Six days after he was born, “We ended up getting a call from Nemours Pulmonology confirming Gray’s diagnoses of Cystic Fibrosis. They told us that he has ‘double delta f508’ and that he has one of the most common genetic mutations for CF,” says Gray’s mother, Lauren. “The phone call was brief, and everything was a blur. We were told that his mutation qualified for really good treatments and that he would have a good prognosis!”
“Gray was born with a common condition in children with cystic fibrosis called meconium ileus in which a portion of the intestines are blocked,” says Gray’s doctor, Dr. Charles McCaslin. “Sometimes the blockage can be cleared and in some extreme cases a portion of the intestines must be surgically removed instead. This can lead to prolonged hospitalization, sometimes feeding tubes or even long-term intravenous feeding called TPN.”
“Care for infants with cystic fibrosis mostly focuses on nutrition in the first year or so of life,” Dr. McCaslin continues. “Children like Gray need 1.5 to 2 times the calories of children without CF in order to grow well and in addition to that they need special vitamins, table salt mixed into their bottles, pancreatic enzyme replacement (sprinkled onto a spoon full of applesauce) with every single feeding and monthly visits to a CF care center.”
“With Gray, CF is almost all we have ever known,” says Lauren. “His first two months were spent in the NICU, where Mama and Daddy never left. Everything stopped. What was intended to be a relaxing time at home with our newborn became living at the hospital. Gray’s sweet newborn days were spent attached to PICC lines and leads.”
“After spending two months in the NICU, we now have the strongest boy who loves meals,” says Lauren. “We owe our CF team at Nemours so much. Getting Gray’s diagnoses was one of the scariest things we have ever been through. Our pulmonologists spent almost every day with us, even Christmas, answering countless questions, teaching us and getting to know us. We see our Nemours family monthly and couldn’t have asked for a better team!”
Gray will be followed by Nemours until he is 18 years old. “We will continue to follow their guidance when it comes to his CF care,” says Lauren. “He is thriving right now and has fully recovered from surgery. Mama will be working from home, and we are blessed to be able to keep him out of daycare and away from extra germs. We also started an Instagram (@mortonandmotts) to educate, bring awareness, and connect with other CF families.”
“I’ve been taking care of children with cystic fibrosis for more than 10 years and have seen really amazing and drastic changes in the lives of these kids and families,” says Dr. McCaslin. “What used to be tragic phone calls to deliver the newborn screen results with guarded prognosis, talk about frequent hospital stays, lung transplant and even death in early adulthood has completely transformed to really positive and hopeful discussion. The scientific community has made amazing breakthroughs in care for children with CF, so now I get to talk about a lifelong but manageable disorder with hope for much fewer, if any, hospitalizations and long outlooks on life, including going to college, getting married, and even starting their own families someday.”
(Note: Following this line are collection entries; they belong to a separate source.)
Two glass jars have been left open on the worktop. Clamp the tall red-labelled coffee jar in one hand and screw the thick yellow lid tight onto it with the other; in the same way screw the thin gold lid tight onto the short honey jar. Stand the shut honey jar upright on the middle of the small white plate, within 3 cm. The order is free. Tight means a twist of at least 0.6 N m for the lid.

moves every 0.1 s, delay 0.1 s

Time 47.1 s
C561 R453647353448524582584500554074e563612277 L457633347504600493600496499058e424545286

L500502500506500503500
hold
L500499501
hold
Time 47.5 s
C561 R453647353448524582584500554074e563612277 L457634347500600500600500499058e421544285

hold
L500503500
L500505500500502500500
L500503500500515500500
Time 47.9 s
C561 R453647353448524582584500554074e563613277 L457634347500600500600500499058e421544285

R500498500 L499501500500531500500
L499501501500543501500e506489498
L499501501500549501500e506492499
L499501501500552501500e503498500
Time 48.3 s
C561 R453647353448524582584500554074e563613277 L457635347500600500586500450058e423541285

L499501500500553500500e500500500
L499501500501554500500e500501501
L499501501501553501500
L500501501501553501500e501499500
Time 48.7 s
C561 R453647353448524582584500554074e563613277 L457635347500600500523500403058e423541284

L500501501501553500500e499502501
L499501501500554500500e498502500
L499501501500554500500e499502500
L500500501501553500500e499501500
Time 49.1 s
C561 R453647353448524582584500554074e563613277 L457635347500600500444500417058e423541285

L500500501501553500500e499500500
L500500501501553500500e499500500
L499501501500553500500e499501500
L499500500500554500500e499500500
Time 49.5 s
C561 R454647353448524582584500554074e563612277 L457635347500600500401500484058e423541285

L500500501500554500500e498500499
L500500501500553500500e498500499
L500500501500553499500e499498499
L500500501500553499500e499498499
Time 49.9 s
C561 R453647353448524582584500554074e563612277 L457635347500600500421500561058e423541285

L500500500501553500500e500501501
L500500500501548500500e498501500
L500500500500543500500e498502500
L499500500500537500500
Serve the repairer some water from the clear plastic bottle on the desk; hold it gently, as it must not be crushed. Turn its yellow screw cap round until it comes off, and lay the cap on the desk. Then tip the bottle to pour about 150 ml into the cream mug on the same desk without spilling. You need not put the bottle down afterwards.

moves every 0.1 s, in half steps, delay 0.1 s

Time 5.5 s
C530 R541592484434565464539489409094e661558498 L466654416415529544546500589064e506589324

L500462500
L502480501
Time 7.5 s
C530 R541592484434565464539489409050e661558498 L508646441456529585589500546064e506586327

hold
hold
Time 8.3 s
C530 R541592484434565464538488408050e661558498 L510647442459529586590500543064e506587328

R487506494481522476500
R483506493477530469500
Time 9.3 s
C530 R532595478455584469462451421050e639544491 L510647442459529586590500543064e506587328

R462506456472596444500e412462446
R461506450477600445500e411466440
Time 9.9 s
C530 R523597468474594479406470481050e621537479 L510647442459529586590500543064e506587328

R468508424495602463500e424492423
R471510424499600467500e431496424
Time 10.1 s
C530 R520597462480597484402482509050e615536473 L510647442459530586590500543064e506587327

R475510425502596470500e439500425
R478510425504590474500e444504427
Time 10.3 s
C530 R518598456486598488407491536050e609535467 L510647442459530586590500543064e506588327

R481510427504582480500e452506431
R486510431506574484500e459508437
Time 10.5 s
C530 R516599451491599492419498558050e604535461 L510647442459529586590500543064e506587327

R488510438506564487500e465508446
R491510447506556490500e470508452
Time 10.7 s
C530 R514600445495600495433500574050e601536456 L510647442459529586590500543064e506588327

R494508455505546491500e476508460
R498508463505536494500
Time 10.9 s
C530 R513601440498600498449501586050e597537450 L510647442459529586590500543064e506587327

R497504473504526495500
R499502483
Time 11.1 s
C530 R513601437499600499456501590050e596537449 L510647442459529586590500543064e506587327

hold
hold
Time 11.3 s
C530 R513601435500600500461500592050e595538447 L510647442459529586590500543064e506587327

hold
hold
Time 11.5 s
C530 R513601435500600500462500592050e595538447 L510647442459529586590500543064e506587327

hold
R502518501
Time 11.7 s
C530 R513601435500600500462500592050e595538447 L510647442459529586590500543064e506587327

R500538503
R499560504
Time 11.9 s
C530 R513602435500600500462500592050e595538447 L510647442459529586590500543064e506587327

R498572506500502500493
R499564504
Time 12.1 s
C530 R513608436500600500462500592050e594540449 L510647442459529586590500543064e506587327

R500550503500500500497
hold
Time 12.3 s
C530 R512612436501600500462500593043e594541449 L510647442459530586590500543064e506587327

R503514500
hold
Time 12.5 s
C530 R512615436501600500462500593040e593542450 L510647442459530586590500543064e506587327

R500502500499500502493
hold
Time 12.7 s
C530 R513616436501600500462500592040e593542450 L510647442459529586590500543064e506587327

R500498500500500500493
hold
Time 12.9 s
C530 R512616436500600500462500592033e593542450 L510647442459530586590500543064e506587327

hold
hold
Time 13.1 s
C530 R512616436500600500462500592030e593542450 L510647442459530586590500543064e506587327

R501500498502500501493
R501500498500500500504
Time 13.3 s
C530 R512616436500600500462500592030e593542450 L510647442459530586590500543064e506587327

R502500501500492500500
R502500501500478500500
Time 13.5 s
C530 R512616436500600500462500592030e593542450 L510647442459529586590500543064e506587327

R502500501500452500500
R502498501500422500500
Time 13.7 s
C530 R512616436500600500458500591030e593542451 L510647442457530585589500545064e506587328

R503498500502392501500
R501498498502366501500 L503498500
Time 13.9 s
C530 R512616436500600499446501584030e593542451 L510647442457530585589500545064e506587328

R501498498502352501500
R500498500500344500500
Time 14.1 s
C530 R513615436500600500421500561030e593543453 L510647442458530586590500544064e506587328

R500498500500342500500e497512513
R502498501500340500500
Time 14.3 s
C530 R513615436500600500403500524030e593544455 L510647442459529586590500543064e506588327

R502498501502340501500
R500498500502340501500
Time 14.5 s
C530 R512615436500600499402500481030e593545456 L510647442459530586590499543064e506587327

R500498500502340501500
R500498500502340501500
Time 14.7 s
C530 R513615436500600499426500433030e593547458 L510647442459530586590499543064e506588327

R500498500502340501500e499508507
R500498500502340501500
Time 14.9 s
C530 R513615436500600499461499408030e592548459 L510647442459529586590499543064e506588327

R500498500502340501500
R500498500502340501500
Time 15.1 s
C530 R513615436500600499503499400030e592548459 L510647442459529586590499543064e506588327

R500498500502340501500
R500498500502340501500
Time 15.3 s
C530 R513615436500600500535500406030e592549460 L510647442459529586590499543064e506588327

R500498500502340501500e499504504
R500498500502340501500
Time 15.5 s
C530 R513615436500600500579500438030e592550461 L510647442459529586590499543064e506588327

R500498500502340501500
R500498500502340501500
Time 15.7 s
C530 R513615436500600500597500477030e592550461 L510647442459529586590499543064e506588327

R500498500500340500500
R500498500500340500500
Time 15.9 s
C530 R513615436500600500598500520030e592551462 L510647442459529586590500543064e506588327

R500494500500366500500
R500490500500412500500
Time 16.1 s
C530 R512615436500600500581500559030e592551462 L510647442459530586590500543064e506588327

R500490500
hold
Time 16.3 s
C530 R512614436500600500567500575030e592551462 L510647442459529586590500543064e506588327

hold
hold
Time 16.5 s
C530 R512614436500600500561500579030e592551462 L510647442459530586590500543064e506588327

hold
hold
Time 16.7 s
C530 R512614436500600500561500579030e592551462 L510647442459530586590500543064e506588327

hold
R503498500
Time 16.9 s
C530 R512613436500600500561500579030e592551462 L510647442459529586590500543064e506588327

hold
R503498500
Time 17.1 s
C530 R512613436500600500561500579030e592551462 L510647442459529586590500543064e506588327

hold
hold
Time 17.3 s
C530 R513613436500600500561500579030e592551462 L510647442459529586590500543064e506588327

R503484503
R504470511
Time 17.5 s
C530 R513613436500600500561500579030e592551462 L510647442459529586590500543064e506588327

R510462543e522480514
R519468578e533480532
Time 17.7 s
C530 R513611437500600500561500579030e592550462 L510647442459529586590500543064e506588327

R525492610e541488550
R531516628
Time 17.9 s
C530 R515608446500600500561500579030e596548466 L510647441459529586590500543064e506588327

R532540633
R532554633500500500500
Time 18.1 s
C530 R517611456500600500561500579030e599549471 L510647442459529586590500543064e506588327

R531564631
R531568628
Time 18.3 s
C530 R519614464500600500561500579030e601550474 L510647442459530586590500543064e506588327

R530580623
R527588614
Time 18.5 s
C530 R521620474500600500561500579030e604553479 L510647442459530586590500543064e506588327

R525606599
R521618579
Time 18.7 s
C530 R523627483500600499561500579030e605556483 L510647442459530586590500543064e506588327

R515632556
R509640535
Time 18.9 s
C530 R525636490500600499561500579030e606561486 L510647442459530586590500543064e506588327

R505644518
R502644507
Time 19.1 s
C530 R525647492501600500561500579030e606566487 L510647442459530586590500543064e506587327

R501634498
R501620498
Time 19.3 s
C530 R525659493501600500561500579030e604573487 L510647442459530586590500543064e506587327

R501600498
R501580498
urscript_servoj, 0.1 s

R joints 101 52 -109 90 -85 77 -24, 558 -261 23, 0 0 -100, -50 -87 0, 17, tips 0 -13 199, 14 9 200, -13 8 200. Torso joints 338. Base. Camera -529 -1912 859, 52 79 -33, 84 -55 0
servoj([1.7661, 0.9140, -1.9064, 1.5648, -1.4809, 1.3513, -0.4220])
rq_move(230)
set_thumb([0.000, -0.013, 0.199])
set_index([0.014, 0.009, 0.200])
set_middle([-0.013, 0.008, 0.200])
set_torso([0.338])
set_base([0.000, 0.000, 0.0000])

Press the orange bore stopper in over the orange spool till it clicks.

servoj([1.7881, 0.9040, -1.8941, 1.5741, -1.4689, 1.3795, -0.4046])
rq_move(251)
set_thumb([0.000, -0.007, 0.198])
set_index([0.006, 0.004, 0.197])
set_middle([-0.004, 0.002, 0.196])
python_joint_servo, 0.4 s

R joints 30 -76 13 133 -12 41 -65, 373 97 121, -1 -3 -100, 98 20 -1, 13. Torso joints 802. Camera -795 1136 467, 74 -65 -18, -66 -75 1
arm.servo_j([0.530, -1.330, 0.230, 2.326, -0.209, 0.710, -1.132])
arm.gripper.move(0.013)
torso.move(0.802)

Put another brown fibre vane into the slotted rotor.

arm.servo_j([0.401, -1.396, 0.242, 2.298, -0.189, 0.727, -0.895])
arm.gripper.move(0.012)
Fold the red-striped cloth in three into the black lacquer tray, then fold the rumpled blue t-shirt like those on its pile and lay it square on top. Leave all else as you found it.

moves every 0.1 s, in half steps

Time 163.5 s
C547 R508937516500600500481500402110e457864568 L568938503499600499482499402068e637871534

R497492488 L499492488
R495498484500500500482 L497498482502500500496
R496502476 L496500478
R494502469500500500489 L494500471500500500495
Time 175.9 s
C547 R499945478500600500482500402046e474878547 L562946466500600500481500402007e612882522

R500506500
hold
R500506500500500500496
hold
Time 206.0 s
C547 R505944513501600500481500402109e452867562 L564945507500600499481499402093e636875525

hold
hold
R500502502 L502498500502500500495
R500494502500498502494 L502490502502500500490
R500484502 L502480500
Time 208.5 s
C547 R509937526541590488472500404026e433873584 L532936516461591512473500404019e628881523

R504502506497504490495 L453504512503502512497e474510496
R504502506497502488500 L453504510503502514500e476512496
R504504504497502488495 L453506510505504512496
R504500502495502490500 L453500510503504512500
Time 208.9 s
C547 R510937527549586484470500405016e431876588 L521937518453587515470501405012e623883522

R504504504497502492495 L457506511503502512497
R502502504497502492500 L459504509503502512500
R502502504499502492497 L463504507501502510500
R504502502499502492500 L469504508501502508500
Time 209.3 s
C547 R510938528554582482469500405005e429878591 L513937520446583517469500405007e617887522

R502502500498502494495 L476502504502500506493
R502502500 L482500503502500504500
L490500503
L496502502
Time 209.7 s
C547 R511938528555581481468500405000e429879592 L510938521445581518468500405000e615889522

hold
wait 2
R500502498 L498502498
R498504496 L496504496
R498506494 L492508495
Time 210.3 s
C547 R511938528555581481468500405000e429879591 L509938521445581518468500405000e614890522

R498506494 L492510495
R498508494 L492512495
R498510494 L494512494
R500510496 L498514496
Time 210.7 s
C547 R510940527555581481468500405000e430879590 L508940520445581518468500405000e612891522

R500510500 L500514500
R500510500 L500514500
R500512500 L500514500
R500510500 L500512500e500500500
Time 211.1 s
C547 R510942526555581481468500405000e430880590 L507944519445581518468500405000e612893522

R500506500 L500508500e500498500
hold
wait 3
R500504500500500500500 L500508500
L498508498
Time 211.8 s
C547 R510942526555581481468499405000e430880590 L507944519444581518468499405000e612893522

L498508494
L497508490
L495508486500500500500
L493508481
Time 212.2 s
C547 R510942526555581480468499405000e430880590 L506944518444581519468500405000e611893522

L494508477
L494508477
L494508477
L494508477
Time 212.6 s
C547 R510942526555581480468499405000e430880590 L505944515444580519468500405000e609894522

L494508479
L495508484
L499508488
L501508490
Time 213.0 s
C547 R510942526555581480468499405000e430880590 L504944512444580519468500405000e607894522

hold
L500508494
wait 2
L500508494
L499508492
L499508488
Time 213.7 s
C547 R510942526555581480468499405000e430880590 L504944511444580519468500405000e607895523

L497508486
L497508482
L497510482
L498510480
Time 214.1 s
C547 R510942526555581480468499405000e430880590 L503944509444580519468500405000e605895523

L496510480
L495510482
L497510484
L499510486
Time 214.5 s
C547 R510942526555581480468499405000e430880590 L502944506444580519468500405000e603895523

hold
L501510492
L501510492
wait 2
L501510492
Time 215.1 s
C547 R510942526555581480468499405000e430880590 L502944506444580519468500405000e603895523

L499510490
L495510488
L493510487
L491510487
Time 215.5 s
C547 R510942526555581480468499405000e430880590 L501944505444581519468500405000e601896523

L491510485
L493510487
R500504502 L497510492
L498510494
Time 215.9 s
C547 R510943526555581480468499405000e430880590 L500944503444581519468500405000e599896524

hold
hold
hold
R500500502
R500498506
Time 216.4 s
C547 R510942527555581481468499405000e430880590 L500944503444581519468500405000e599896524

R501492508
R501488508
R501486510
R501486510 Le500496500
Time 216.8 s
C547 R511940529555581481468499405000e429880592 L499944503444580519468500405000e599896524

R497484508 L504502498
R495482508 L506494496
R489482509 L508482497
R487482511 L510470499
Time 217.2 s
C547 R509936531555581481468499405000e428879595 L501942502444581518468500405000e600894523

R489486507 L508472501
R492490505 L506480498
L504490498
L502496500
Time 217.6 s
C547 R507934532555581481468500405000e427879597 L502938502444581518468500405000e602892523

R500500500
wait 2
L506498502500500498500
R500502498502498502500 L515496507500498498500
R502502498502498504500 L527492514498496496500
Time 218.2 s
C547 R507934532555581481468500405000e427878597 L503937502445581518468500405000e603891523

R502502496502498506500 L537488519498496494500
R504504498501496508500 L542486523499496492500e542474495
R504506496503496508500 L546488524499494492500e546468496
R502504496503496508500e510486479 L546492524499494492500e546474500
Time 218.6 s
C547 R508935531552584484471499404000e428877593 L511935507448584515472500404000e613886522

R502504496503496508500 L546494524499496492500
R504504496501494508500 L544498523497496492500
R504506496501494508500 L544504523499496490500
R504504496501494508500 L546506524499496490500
When asked what advice he would give to other CF parents, Gray’s father, Dennis, says, “Turn to your team, not Google. Educate yourself, but only learn from the accredited sources. Use social media to connect with others who share the same diagnosis, are going through the same things and listen to their stories. Stay up to date on new information, studies and breakthroughs. Last but not least, give yourself and your partner grace. You are learning and growing together, and you can do this!”